Late last summer, and with great fanfare, Xcel Energy announced its proposal to close the Comanche I & II power units in Pueblo a decade ahead of schedule. They offered as replacement the euphemistically titled “Colorado Energy Plan” (CEP), a massive $2.5 billion fuel-switching scheme to move its Colorado customers away from baseload, reliable hydrocarbons in favor of intermittent renewables, predominantly industrial wind.
Flanked by 14 “diverse groups” from renewable advocates to Gov. Hickenlooper’s executive agencies, Xcel and plan supporters claimed the CEP would save ratepayers money. They wouldn’t even move forward unless it did.
The Coalition of Ratepayers, a Colorado non-profit concerned with issues impacting residential and small business ratepayers, was skeptical, believing the CEP would be more appropriately titled as the “Corporate Enrichment Plan.” After nearly a year of being involved, we have proved that to be true.
Here’s some real math.
Even if we use Xcel’s own self-serving numbers, the alleged cost savings are highly speculative and wouldn’t materialize until 2046 – if ever. Rather than save ratepayers money, the Minneapolis-based monopoly utility will force captive ratepayers to cough up at least another $287 million. That’s on top of the modeling errors we already found in their accounting, and Xcel acknowledged.
In other words, ratepayers will pay higher prices for the next three decades, then maybe we’ll see a few bucks in savings. That’s assuming 30 years from now Xcel hasn’t devised some other unjust enrichment scheme, and we haven’t progressed beyond Xcel’s captive market.
Just 15 years ago, Xcel required that its customers “invest” $190 million to drastically improve the environmental performance of Comanche I & II. As a result of these “investments,” over the past five years, Comanche I & II emission rates have been significantly lower than those of their peers. And to cap things off, Xcel recently congratulated Comanche Power Station for being named 2018 Plant of the Year by the Powder River Basin Coal Users Group.
That begs the question: how are customers supposed to believe that spending $2.5 billion (of our money, not shareholders’) is now in our best interest in order to close two well-performing, environmentally superior units when 15 years ago Xcel told us spending $190 million to upgrade them was in our best interest to keep the units running through 2035?
Why the obfuscation? There are two reasons.
First, Xcel executives and shareholders have a vested interest in acquiring more and more assets, regardless of price. Colorado is one of 21 states in which consumers have no choice in electricity provider, so as Xcel increases its asset base, any operational costs it incurs can be reallocated to captive ratepayers.
The company’s executive compensation is tied to stock performance, rather than product performance, as the latter can be unilaterally offset by increased costs on its customers. As such, Xcel’s executives and shareholders, the largest holders of which are Wall Street banks, reap all of the profit, while the general public assumes all the risk.
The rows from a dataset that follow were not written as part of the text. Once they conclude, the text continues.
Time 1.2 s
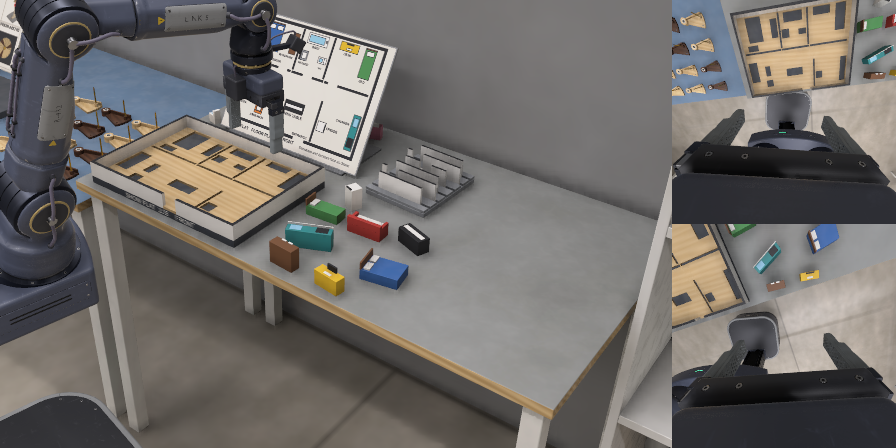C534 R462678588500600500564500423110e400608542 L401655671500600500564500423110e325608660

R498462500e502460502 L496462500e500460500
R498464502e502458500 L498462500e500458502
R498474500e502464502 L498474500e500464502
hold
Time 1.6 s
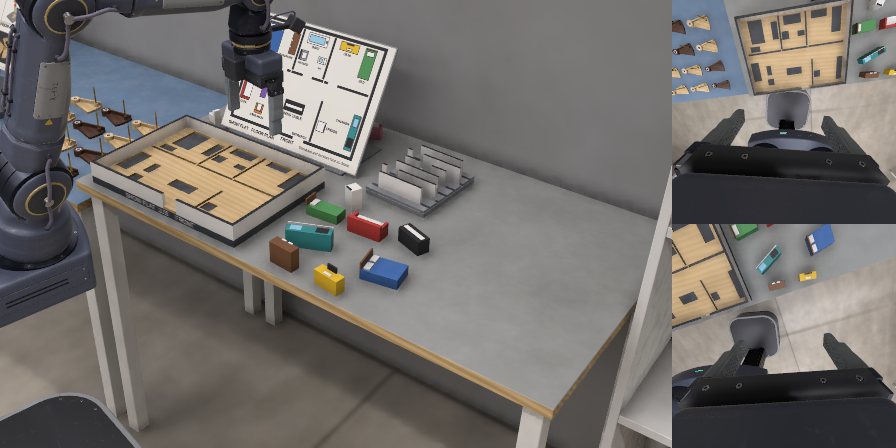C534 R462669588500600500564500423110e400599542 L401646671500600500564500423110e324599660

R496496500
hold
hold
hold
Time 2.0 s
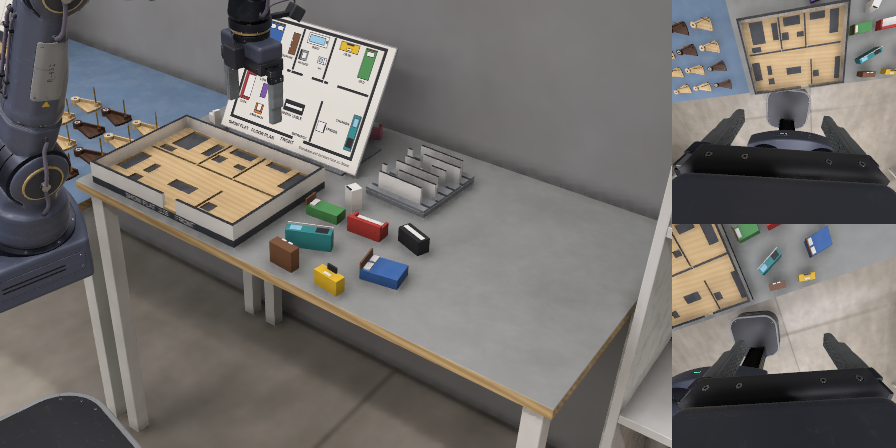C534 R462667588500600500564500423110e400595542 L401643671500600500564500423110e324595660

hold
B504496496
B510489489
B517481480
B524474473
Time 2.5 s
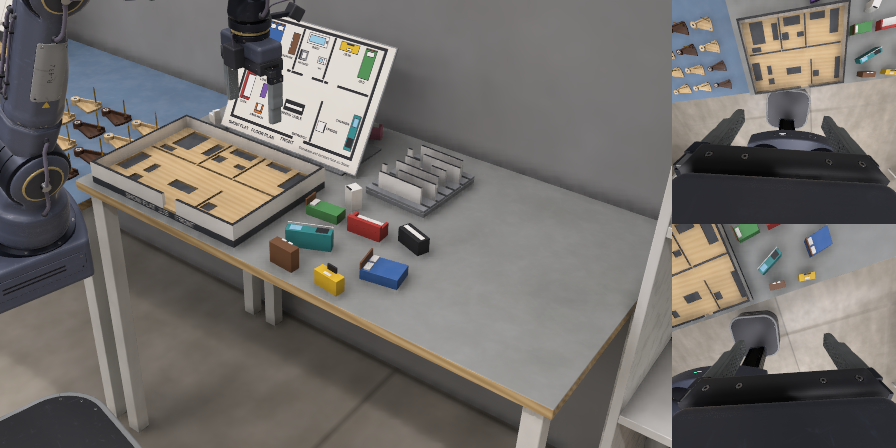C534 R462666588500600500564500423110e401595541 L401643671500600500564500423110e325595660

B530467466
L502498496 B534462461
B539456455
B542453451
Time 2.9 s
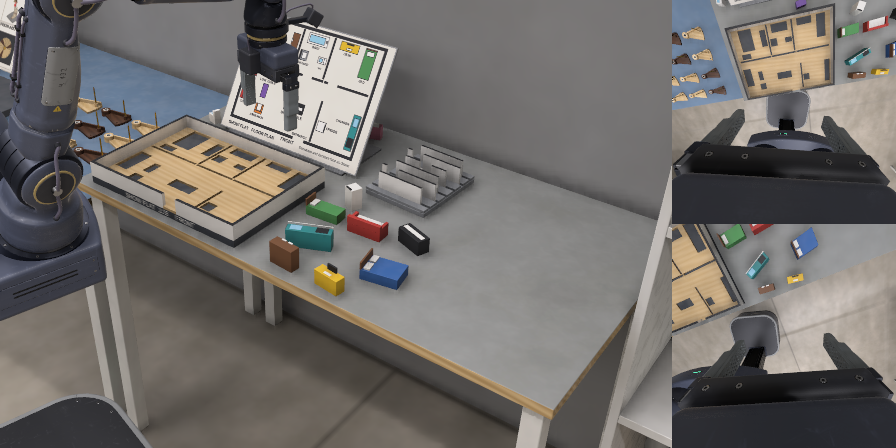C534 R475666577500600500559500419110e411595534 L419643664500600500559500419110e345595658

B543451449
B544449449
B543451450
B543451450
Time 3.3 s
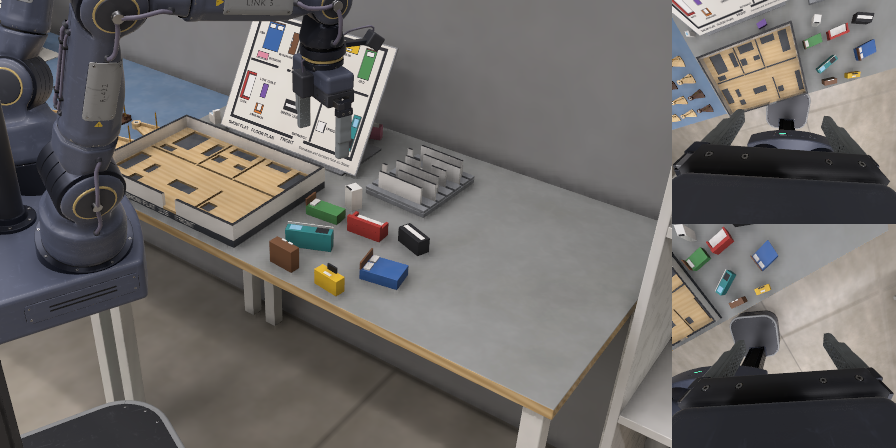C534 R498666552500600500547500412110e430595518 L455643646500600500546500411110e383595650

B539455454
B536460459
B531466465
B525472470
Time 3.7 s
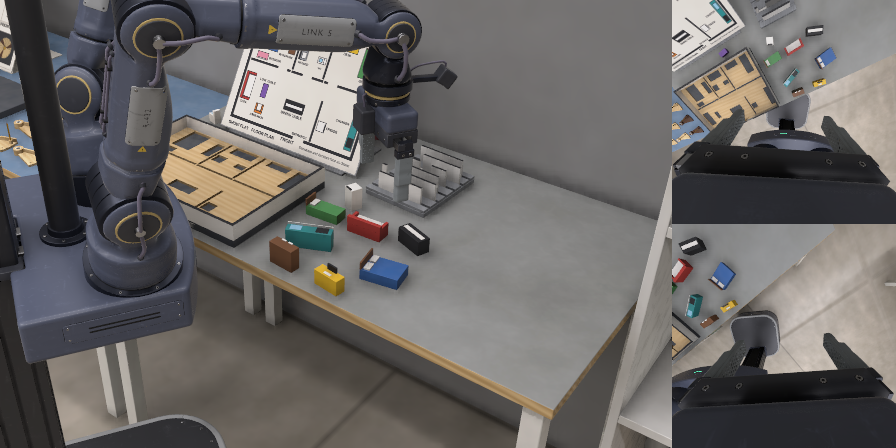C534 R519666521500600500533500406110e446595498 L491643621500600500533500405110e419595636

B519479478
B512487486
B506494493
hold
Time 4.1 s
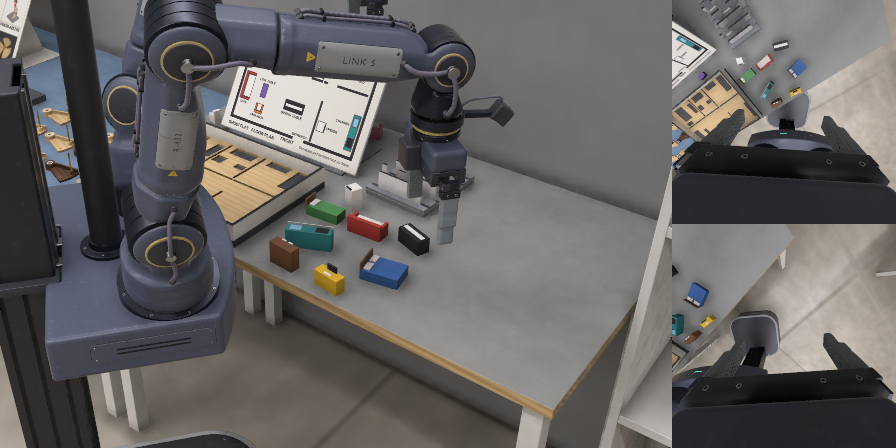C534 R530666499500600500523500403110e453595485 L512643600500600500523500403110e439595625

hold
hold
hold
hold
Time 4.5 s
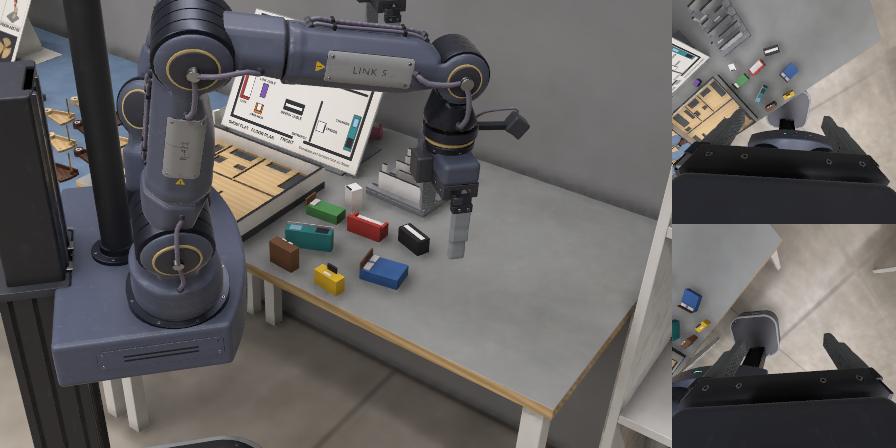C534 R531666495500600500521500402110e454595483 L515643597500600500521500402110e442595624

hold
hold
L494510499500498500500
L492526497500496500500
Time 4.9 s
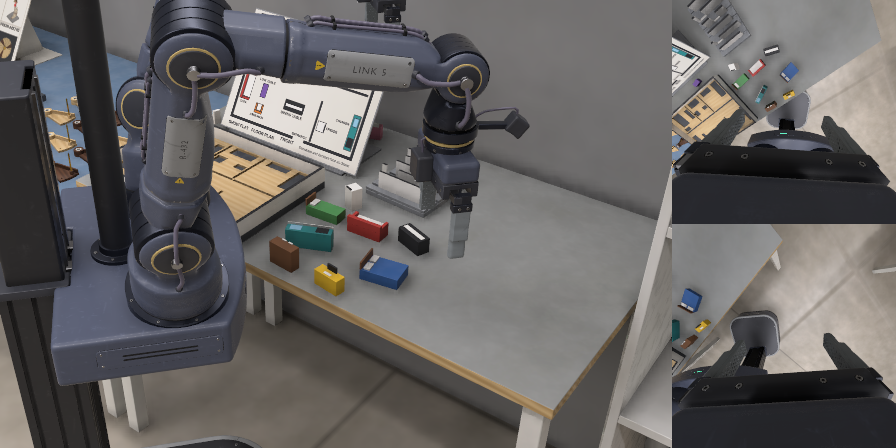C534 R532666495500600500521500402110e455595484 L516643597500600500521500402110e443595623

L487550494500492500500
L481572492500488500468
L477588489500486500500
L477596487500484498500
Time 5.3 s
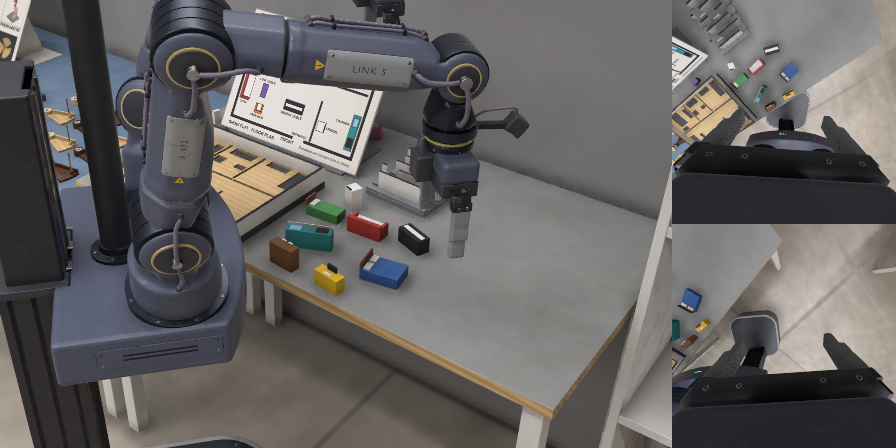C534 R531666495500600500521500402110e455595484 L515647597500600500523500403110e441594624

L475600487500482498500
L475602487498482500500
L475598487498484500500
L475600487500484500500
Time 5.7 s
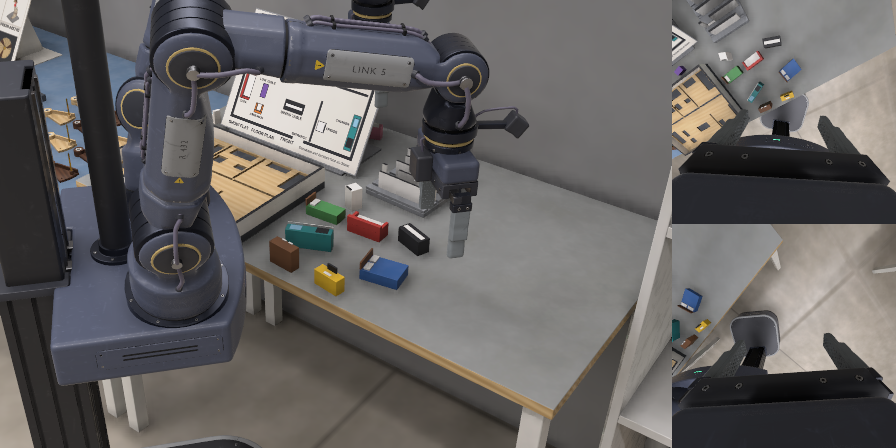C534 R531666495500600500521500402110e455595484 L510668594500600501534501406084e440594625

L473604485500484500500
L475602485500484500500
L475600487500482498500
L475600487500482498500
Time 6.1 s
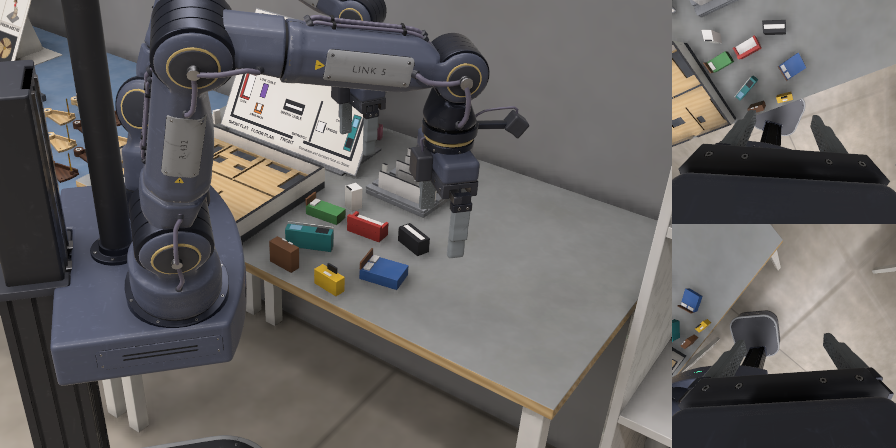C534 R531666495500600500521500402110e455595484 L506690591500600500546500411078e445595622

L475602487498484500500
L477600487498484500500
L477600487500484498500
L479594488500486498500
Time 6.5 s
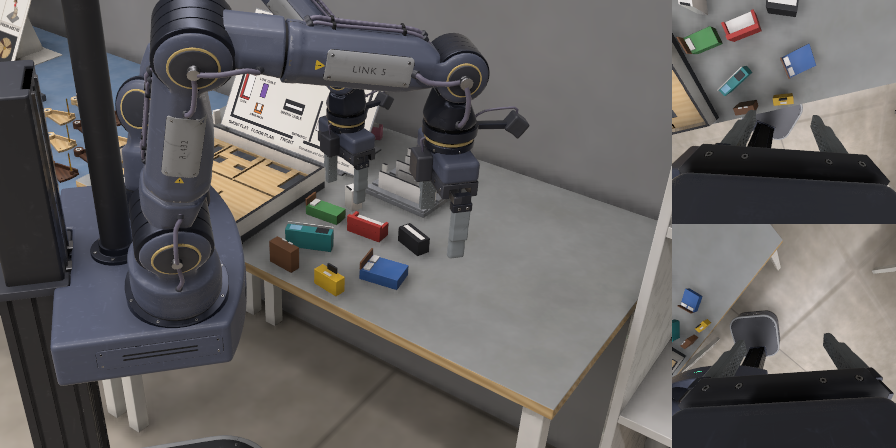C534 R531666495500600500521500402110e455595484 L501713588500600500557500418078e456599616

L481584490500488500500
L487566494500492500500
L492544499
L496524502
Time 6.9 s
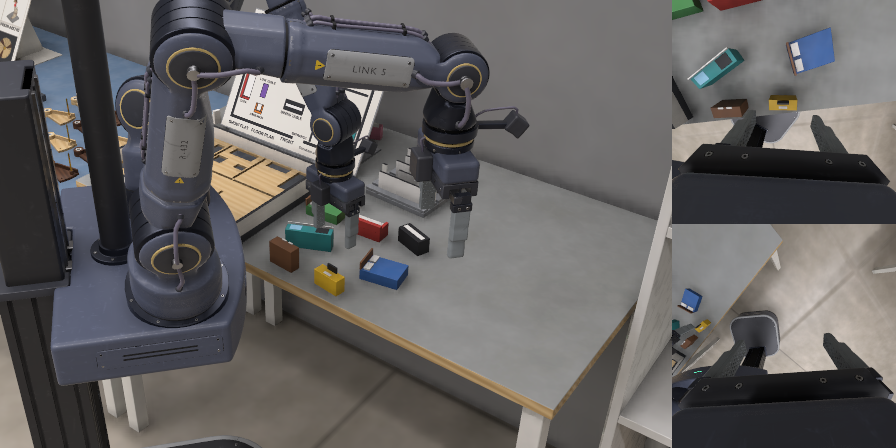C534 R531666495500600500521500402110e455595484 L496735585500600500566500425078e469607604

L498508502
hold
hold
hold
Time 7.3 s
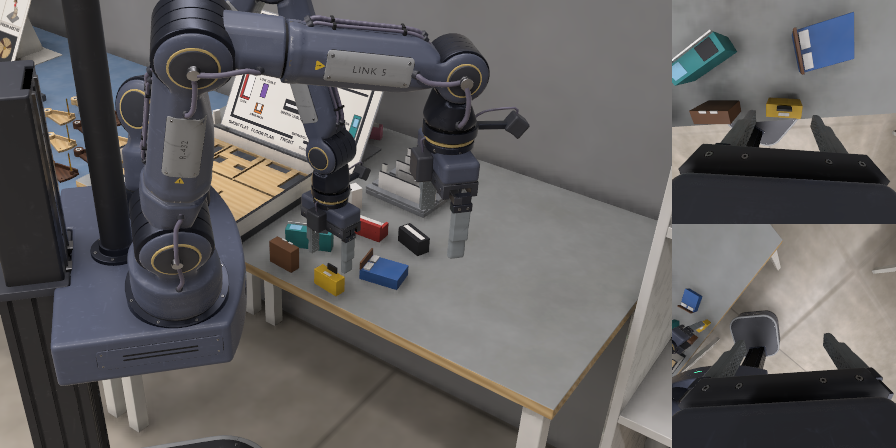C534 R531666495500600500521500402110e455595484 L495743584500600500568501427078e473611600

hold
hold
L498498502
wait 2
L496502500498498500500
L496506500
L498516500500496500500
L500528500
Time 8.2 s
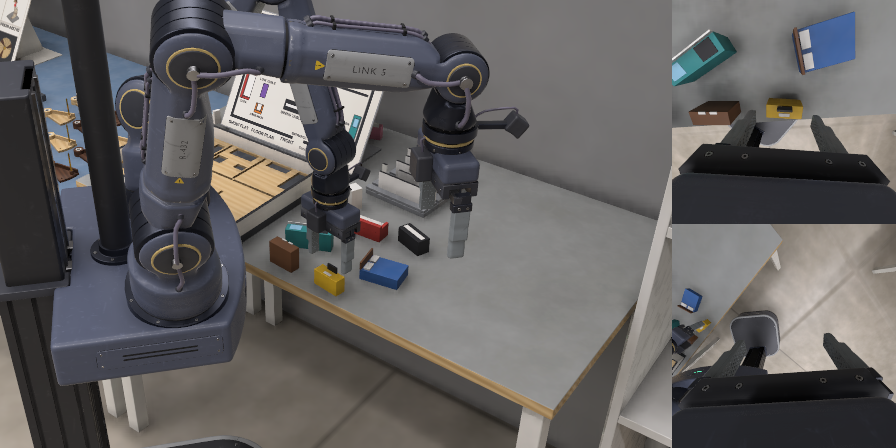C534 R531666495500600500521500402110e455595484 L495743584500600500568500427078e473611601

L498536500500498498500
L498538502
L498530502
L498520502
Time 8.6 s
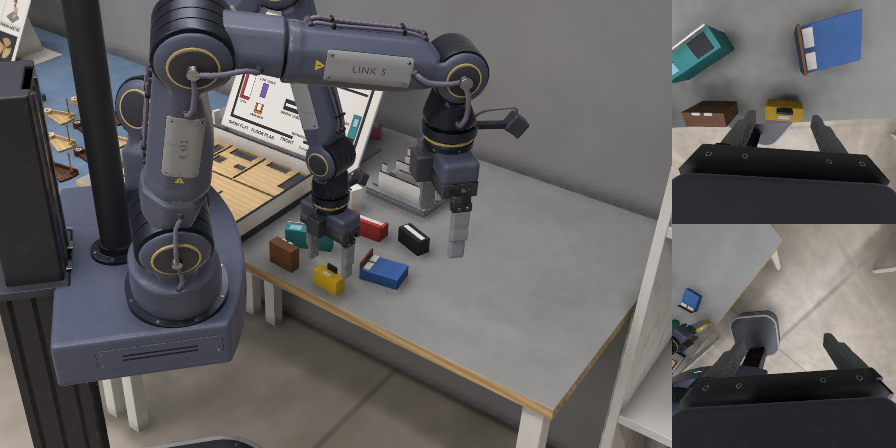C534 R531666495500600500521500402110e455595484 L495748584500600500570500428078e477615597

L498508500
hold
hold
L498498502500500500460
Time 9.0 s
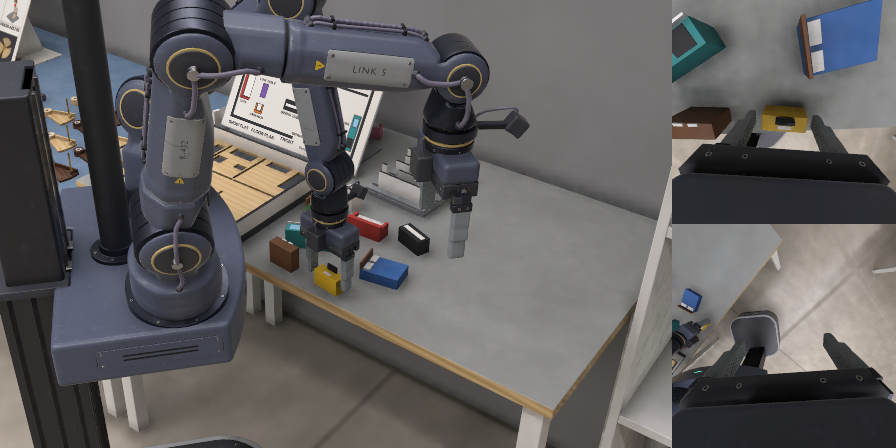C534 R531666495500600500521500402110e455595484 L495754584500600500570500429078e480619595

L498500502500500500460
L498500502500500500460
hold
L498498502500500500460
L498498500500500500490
Second, Xcel executives surely know that the company’s plan won’t save money unless it uses creative accounting, but they also know that they need approval of the Colorado Public Utilities Commission (COPUC) in order to move forward.
As Xcel creates its own picture of green, economic utopia, its allies actively try to suppress the real picture. Just last week, Western Resource Advocates, an Xcel ally and plan supporter, filed a motion with COPUC to suppress testimony from our expert witness Charles Griffey, a thirty-year veteran of the energy and utilities industry and adjunct professor at Rice University in Houston, Texas, following his exposure of the pie-in-the-sky math Xcel used in its Colorado Energy Plan proposal.
This is the very definition of a monopoly stacking the deck in its favor. Xcel has essentially no competition across the enormous swath of Colorado in which it provides power, and its army of lobbyists and financial beneficiaries have silenced almost all dissent among lawmakers and stakeholders. It isn’t just a bully; it’s a corporate oligarchy.
And ratepayers don’t want to pay for it any more. A recent Coalition of Ratepayers poll shows that 85 percent of Xcel customers agree that if Xcel and its co-conspirators want this plan, then Xcel shareholders need to pay for it.
On Wednesday, the Colorado Public Utilities Commission began hearing Xcel’s case for shutting down two of Colorado’s best-performing power plants in favor of a plan that is guaranteed only to benefit Xcel’s out-of-state executives and investors.
Absent the Commission’s ruling in favor of the public interest, ratepayers have no say in the matter. Lower-income Coloradans especially will be the hardest hit by such a dictatorial outcome.
The Coalition has faith in the three-member Colorado Public Utilities Commission that it will act in the public’s and ratepayers’ interest.
We urge you to call the commissioners and ask them to do right by Colorado ratepayers, rather than act on behalf of an out-of-state monopoly behemoth more concerned with its Wall Street investors than with Coloradans.
In terms of what this means for hardworking Coloradans, the Commission’s decision should be quite simple: a resounding rejection of Xcel’s self-enriching proposal. We certainly hope it is.